Jane took handfuls of change to the pay phone in town instead.
“Hi, it’s me.”
“Jane.”
His voice was her favorite thing: soft but confident, his words punctuated by thoughtful pauses, easy laughter. They talked about the songs Jane was writing, what Elijah was playing with his band, what they were both listening to, music scenes in the Pacific Northwest, which centered around a sound called “grunge” and a musical movement called riot grrrl.
If Elijah’s mother, Alice, answered the phone instead of him, she would say, “Hi, Jane” so warmly, Jane felt like they had met. Sometimes his dad would answer, too. His name was Moses and his voice was somber, so unlike Elijah’s and Alice’s that Jane asked Elijah about him. “What’s your relationship like with your dad?”
“Oh.” The question caught Elijah off guard, she could tell. “He’s quiet. He’s a dad. You know.”
“I don’t, really. Mine left when I was eight. He was pretty much the worst.”

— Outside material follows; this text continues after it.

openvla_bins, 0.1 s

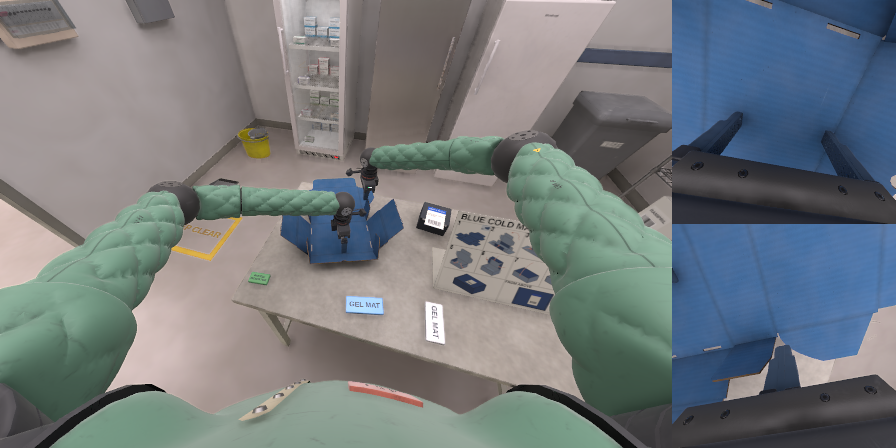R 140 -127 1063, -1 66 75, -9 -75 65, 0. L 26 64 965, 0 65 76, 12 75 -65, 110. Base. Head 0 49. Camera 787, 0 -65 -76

Elijah cleared his throat. “I’m sorry.”
“It’s fine.” Jane sighed. “I wish I had your life, though.”
“It’s not perfect.”
“Why not?”
It was as if he hadn’t heard her. “Hey, I miss your songs, you know?”
“I miss your singing voice,” she agreed. “And I have an idea. I’m going to rent a PO Box, so we can keep sending our songs back and forth, keep working on our music. What do you think?”
“I’d love that,” he said. “I really would.”
Our music. She’d said it, and now it existed. Their music was something special, and Jane knew it.
Late in the winter of 1990, Elijah told Jane the Marvel Boys were going on a small tour of Washington State and Oregon, and that it might be hard for them to talk on the phone regularly for the next month. “I’ll call when I can,” he said, sounding regretful, a little worried. “And I’ll miss you a lot.”
The idea of a month without their weekly phone calls and exchanged tapes filled her with something like panic. A month felt like a lifetime. She was only seventeen. A month was a huge chunk of her life. But all she said was, “That’s so exciting! I can’t wait to hear all about your tour when you get back.”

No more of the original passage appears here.